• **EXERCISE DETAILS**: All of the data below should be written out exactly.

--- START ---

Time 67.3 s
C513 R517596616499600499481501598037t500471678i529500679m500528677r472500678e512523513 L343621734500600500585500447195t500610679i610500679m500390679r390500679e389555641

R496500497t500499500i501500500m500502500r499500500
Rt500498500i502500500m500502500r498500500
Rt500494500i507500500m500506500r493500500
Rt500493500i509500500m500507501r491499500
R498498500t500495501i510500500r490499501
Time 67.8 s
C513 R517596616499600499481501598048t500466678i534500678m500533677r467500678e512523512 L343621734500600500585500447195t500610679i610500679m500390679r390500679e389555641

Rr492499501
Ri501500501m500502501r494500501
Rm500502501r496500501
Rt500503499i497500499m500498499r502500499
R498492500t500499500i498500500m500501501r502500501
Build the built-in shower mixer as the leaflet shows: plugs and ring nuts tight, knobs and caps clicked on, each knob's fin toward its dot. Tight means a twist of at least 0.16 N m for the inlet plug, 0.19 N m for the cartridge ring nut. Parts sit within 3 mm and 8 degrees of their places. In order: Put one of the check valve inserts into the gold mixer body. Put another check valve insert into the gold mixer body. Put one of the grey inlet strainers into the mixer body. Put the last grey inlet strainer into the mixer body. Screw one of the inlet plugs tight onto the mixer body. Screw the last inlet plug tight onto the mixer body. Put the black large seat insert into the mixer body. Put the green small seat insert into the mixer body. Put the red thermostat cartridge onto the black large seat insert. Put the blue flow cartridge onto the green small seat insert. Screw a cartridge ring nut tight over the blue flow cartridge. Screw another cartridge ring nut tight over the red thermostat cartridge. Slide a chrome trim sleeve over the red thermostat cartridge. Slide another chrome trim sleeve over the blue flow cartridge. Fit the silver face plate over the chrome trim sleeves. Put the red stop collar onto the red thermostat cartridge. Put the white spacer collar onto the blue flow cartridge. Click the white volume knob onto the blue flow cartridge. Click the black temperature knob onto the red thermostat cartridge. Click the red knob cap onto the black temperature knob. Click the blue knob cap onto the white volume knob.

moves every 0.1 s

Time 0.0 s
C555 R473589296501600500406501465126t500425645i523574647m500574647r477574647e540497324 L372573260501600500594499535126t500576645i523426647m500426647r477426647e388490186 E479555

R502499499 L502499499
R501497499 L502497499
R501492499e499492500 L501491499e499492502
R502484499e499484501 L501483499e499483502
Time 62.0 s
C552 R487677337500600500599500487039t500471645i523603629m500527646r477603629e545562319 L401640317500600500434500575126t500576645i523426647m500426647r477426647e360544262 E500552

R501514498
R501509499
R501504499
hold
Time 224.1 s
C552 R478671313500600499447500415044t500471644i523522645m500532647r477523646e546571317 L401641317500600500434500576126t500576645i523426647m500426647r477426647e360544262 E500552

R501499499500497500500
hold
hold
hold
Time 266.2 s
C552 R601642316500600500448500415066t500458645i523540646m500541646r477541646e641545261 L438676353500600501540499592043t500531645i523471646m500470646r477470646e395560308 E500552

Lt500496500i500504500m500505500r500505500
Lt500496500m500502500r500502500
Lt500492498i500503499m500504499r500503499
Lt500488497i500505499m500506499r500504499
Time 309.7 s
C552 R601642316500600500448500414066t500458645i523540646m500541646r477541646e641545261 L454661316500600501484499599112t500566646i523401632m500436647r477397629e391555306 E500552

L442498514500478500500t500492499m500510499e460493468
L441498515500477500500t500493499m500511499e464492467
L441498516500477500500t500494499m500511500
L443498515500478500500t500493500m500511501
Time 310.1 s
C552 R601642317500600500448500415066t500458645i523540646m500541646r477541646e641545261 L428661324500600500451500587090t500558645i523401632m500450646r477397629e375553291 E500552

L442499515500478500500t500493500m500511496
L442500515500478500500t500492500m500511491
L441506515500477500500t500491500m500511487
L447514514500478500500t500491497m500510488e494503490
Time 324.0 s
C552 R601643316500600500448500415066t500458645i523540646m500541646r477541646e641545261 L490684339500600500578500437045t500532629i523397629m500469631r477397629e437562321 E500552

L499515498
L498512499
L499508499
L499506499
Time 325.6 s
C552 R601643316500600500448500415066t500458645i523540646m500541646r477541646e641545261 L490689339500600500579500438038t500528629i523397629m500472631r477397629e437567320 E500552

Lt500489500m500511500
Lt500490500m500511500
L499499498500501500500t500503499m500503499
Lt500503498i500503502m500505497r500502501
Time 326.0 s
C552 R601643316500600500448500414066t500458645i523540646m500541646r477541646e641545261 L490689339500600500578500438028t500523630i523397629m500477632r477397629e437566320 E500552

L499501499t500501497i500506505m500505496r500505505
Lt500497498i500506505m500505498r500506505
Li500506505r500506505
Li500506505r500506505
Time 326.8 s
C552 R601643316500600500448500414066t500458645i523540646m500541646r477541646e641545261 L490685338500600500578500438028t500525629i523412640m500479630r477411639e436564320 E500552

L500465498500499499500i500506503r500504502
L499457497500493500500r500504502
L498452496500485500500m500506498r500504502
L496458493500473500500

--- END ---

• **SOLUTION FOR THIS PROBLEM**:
Time 67.3 s
C513 R517596616499600499481501598037t500471678i529500679m500528677r472500678e512523513 L343621734500600500585500447195t500610679i610500679m500390679r390500679e389555641

R496500497t500499500i501500500m500502500r499500500
Rt500498500i502500500m500502500r498500500
Rt500494500i507500500m500506500r493500500
Rt500493500i509500500m500507501r491499500
R498498500t500495501i510500500r490499501
Time 67.8 s
C513 R517596616499600499481501598048t500466678i534500678m500533677r467500678e512523512 L343621734500600500585500447195t500610679i610500679m500390679r390500679e389555641

Rr492499501
Ri501500501m500502501r494500501
Rm500502501r496500501
Rt500503499i497500499m500498499r502500499
R498492500t500499500i498500500m500501501r502500501
Build the built-in shower mixer as the leaflet shows: plugs and ring nuts tight, knobs and caps clicked on, each knob's fin toward its dot. Tight means a twist of at least 0.16 N m for the inlet plug, 0.19 N m for the cartridge ring nut. Parts sit within 3 mm and 8 degrees of their places. In order: Put one of the check valve inserts into the gold mixer body. Put another check valve insert into the gold mixer body. Put one of the grey inlet strainers into the mixer body. Put the last grey inlet strainer into the mixer body. Screw one of the inlet plugs tight onto the mixer body. Screw the last inlet plug tight onto the mixer body. Put the black large seat insert into the mixer body. Put the green small seat insert into the mixer body. Put the red thermostat cartridge onto the black large seat insert. Put the blue flow cartridge onto the green small seat insert. Screw a cartridge ring nut tight over the blue flow cartridge. Screw another cartridge ring nut tight over the red thermostat cartridge. Slide a chrome trim sleeve over the red thermostat cartridge. Slide another chrome trim sleeve over the blue flow cartridge. Fit the silver face plate over the chrome trim sleeves. Put the red stop collar onto the red thermostat cartridge. Put the white spacer collar onto the blue flow cartridge. Click the white volume knob onto the blue flow cartridge. Click the black temperature knob onto the red thermostat cartridge. Click the red knob cap onto the black temperature knob. Click the blue knob cap onto the white volume knob.

moves every 0.1 s

Time 0.0 s
C555 R473589296501600500406501465126t500425645i523574647m500574647r477574647e540497324 L372573260501600500594499535126t500576645i523426647m500426647r477426647e388490186 E479555

R502499499 L502499499
R501497499 L502497499
R501492499e499492500 L501491499e499492502
R502484499e499484501 L501483499e499483502
Time 62.0 s
C552 R487677337500600500599500487039t500471645i523603629m500527646r477603629e545562319 L401640317500600500434500575126t500576645i523426647m500426647r477426647e360544262 E500552

R501514498
R501509499
R501504499
hold
Time 224.1 s
C552 R478671313500600499447500415044t500471644i523522645m500532647r477523646e546571317 L401641317500600500434500576126t500576645i523426647m500426647r477426647e360544262 E500552

R501499499500497500500
hold
hold
hold
Time 266.2 s
C552 R601642316500600500448500415066t500458645i523540646m500541646r477541646e641545261 L438676353500600501540499592043t500531645i523471646m500470646r477470646e395560308 E500552

Lt500496500i500504500m500505500r500505500
Lt500496500m500502500r500502500
Lt500492498i500503499m500504499r500503499
Lt500488497i500505499m500506499r500504499
Time 309.7 s
C552 R601642316500600500448500414066t500458645i523540646m500541646r477541646e641545261 L454661316500600501484499599112t500566646i523401632m500436647r477397629e391555306 E500552

L442498514500478500500t500492499m500510499e460493468
L441498515500477500500t500493499m500511499e464492467
L441498516500477500500t500494499m500511500
L443498515500478500500t500493500m500511501
Time 310.1 s
C552 R601642317500600500448500415066t500458645i523540646m500541646r477541646e641545261 L428661324500600500451500587090t500558645i523401632m500450646r477397629e375553291 E500552

L442499515500478500500t500493500m500511496
L442500515500478500500t500492500m500511491
L441506515500477500500t500491500m500511487
L447514514500478500500t500491497m500510488e494503490
Time 324.0 s
C552 R601643316500600500448500415066t500458645i523540646m500541646r477541646e641545261 L490684339500600500578500437045t500532629i523397629m500469631r477397629e437562321 E500552

L499515498
L498512499
L499508499
L499506499
Time 325.6 s
C552 R601643316500600500448500415066t500458645i523540646m500541646r477541646e641545261 L490689339500600500579500438038t500528629i523397629m500472631r477397629e437567320 E500552

Lt500489500m500511500
Lt500490500m500511500
L499499498500501500500t500503499m500503499
Lt500503498i500503502m500505497r500502501
Time 326.0 s
C552 R601643316500600500448500414066t500458645i523540646m500541646r477541646e641545261 L490689339500600500578500438028t500523630i523397629m500477632r477397629e437566320 E500552

L499501499t500501497i500506505m500505496r500505505
Lt500497498i500506505m500505498r500506505
Li500506505r500506505
Li500506505r500506505
Time 326.8 s
C552 R601643316500600500448500414066t500458645i523540646m500541646r477541646e641545261 L490685338500600500578500438028t500525629i523412640m500479630r477411639e436564320 E500552

L500465498500499499500i500506503r500504502
L499457497500493500500r500504502
L498452496500485500500m500506498r500504502
L496458493500473500500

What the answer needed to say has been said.